It’s an extraordinary turnaround in fortunes for authoritarian leaders. Between about 2011 and 2013, cyber-optimists boasted about “Twitter and Facebook Revolutions” that were putting an end to despotism everywhere.
Internet-savvy youths, we were told, would never tolerate old-fashioned repressive rule. Egypt, Syria and Turkey were the centre-pieces of this new cyber-utopian anti-politics. These countries were meant to prove that no despot was safe in a world where youths held smartphones aloft like Molotov cocktails.
“The old style of revolution was to have a leader,” explained Wael Ghonim, the Egyptian Google executive who became a leading spokesperson in the Arab Spring. “But in our revolution, and other revolutions that took place in the Arab world, it was a leaderless movement. Everything was contributing.
“In Revolution 2.0, no one is leader – everyone is leader”.
Ghonim’s metaphor here links old-fashioned revolution, with its political party-building, to web 1.0, while the “new” leaderless revolution 2.0 is like social media, where users create the content.
The internet-native middle-class youth wanted the revolution to be an input system for their content, like Facebook.
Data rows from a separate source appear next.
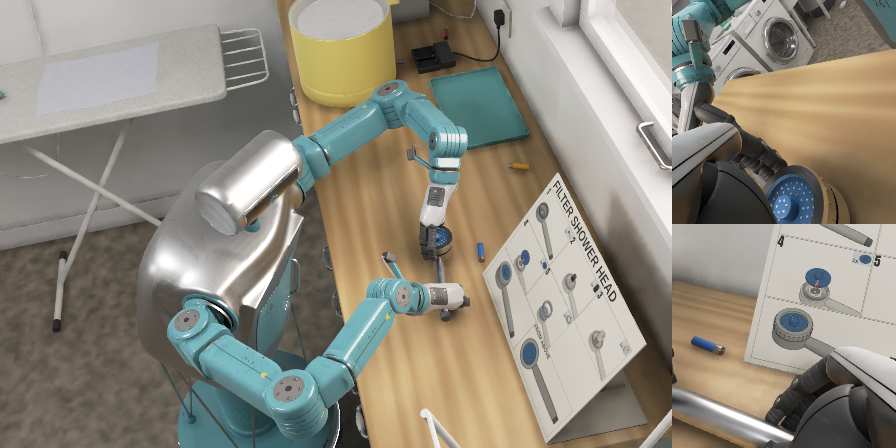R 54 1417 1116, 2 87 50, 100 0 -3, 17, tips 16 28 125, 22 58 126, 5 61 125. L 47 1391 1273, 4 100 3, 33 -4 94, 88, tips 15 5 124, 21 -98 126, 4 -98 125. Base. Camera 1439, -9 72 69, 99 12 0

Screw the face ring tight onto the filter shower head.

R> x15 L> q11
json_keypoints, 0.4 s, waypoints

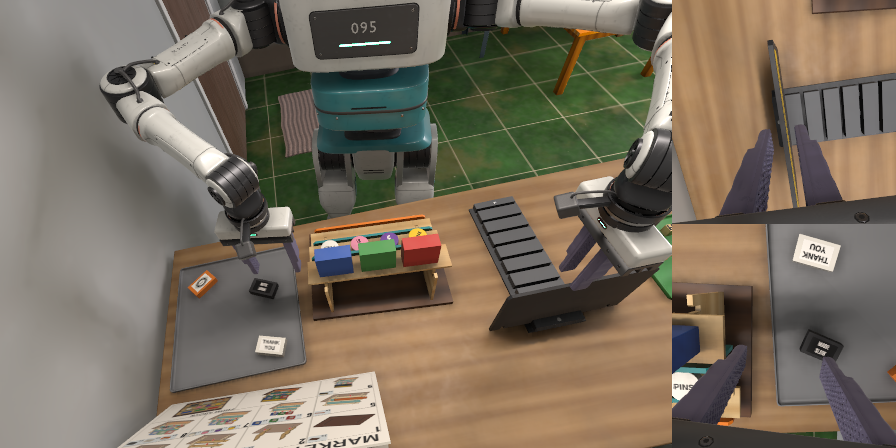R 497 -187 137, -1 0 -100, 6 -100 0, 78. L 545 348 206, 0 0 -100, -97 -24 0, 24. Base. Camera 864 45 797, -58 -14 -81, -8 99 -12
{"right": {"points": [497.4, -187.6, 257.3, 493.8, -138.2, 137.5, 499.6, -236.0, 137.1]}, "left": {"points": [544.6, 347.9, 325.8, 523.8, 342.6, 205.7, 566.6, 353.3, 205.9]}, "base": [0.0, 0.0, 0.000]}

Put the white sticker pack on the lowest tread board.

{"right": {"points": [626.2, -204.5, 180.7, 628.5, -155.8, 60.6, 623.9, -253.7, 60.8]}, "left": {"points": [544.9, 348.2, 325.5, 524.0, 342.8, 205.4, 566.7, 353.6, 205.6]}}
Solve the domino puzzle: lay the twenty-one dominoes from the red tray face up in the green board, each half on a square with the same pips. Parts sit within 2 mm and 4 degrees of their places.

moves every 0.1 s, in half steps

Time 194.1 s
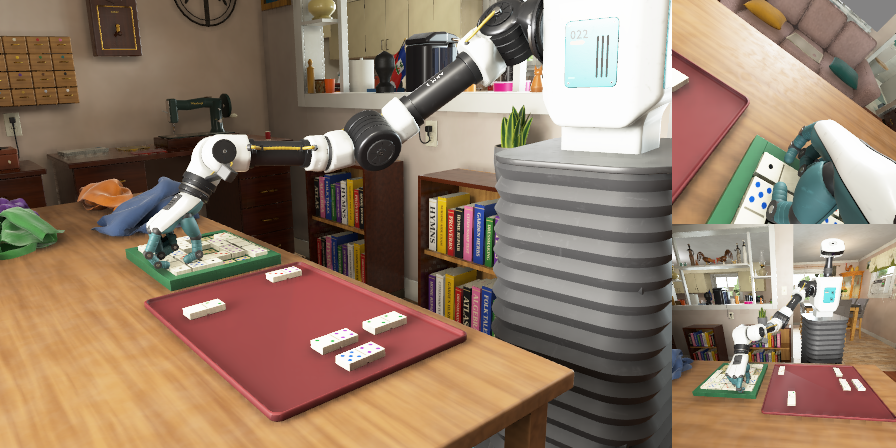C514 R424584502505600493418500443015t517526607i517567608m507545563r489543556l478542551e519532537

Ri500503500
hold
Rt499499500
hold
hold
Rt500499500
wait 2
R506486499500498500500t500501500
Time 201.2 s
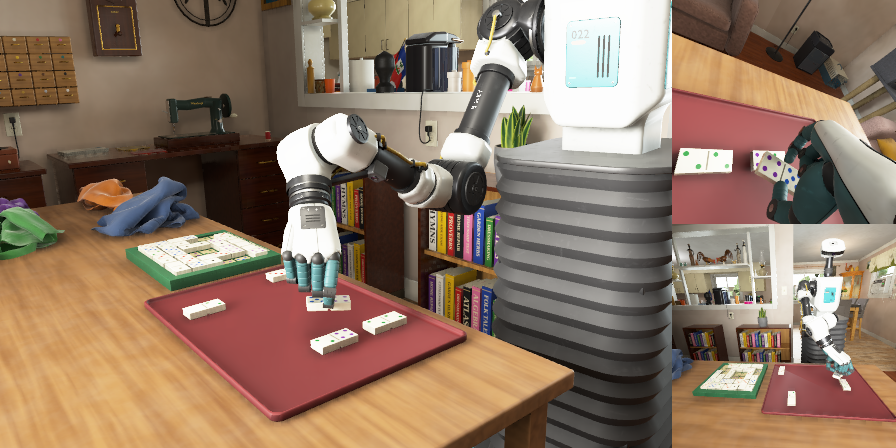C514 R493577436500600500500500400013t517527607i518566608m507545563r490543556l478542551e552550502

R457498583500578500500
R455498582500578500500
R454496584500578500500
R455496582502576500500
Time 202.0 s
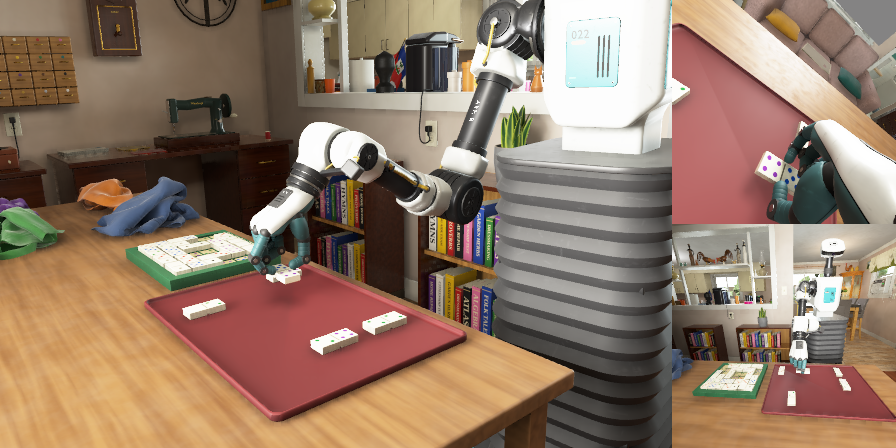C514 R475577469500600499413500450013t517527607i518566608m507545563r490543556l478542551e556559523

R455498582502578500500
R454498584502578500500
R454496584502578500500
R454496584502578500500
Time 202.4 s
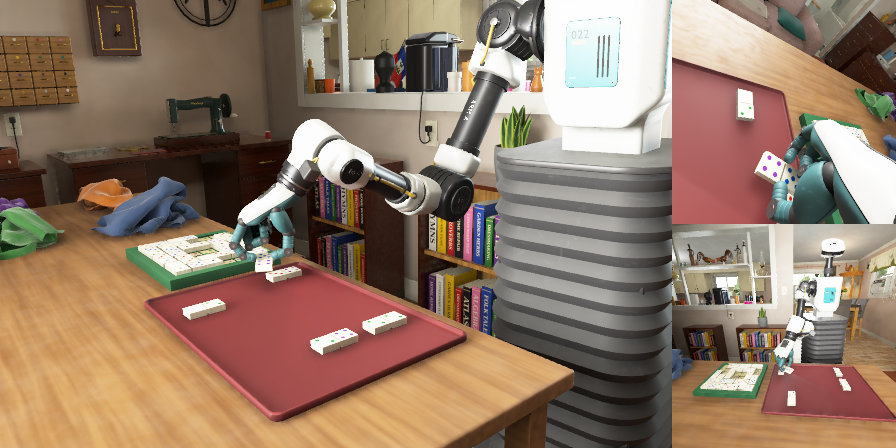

But in Egypt the vanity of this position quickly became clear. The Army used the division between the youthful, liberal content-creators and the traditional party-building Muslim Brotherhood to squeeze the revolution to death and retake power. Now, Mubarak walks free. It’s a fitting metaphor for our world today.
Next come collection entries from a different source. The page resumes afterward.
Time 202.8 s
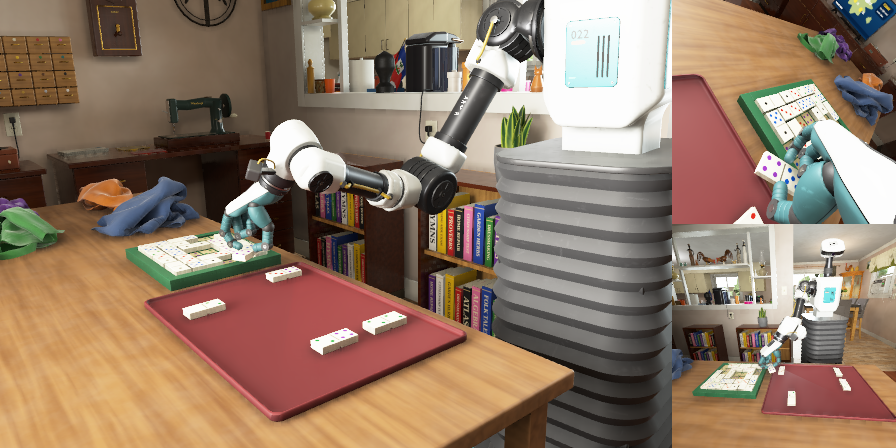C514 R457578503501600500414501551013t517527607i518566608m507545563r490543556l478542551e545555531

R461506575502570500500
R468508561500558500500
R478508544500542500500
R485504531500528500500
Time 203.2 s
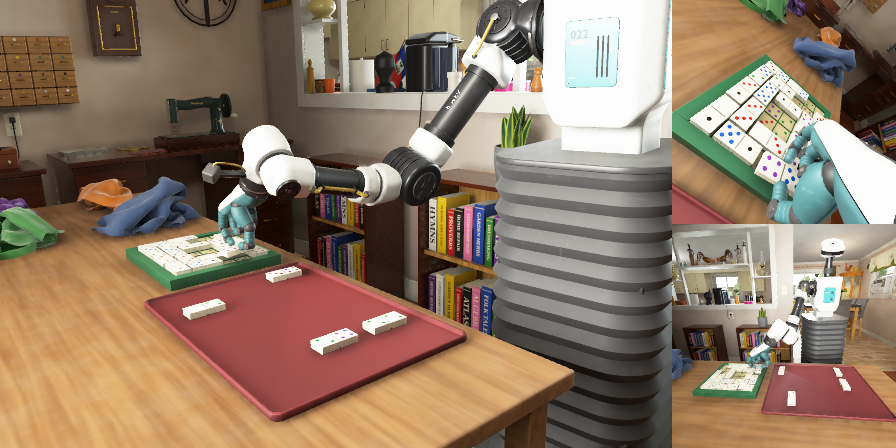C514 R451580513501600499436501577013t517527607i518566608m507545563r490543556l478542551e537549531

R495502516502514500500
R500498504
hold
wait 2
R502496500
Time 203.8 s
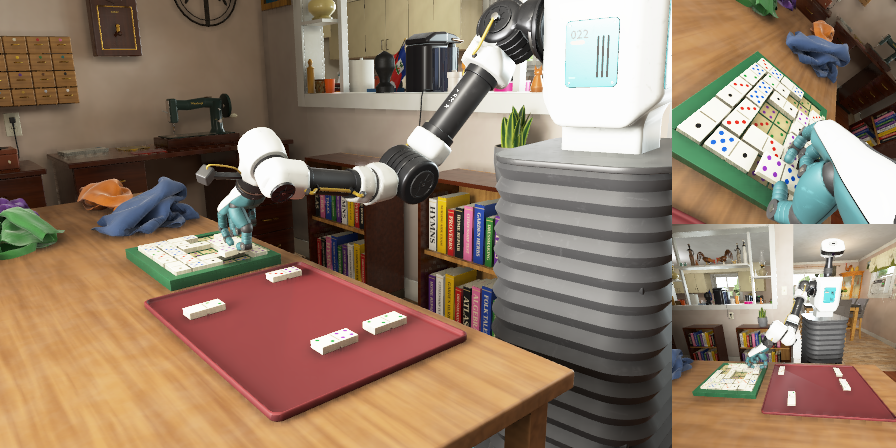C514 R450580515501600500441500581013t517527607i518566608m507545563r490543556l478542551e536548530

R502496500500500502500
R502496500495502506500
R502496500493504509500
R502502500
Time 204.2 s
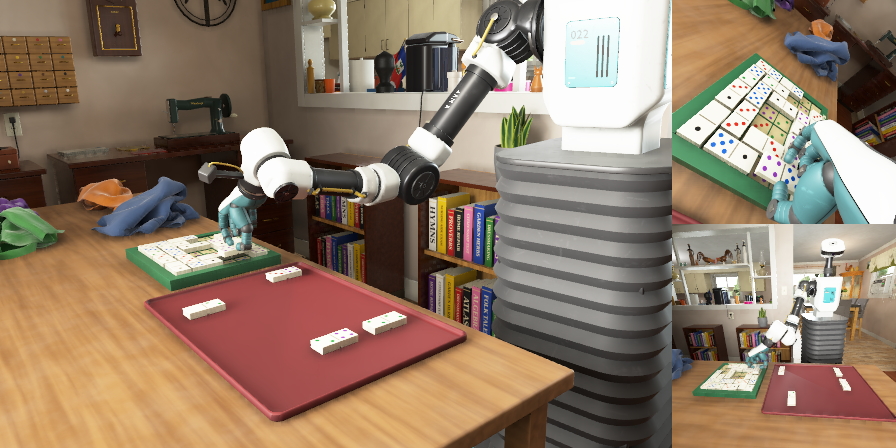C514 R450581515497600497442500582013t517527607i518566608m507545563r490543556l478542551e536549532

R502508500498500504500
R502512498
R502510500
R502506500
Sadly, the internet isn’t giving protest movements any obvious advantage over authoritarian systems. Indeed, the opposite may be true. One study, for example, suggests that 70 percent of civil resistance campaigns succeeded in the 1990s, before the current internet age, but the figure since 2010 is just 30 per cent.
In other words, old-fashioned power hierarchies are rather enjoying the age of social media freedom and self-expression.
To some extent, this is simply because authoritarians, reactionaries and big money have learned and adapted. The Tories now spend millions on social media: at one stage, the figure was £100,000 per month on Facebook advertising alone. Donald Trump spent tens of millions of dollars on the same platform. In less liberal states, the government can simply control the network directly. But that scarcely matters, because Facebook is obsessed with generating revenue, and it allows big money to essentially buy space on your wall.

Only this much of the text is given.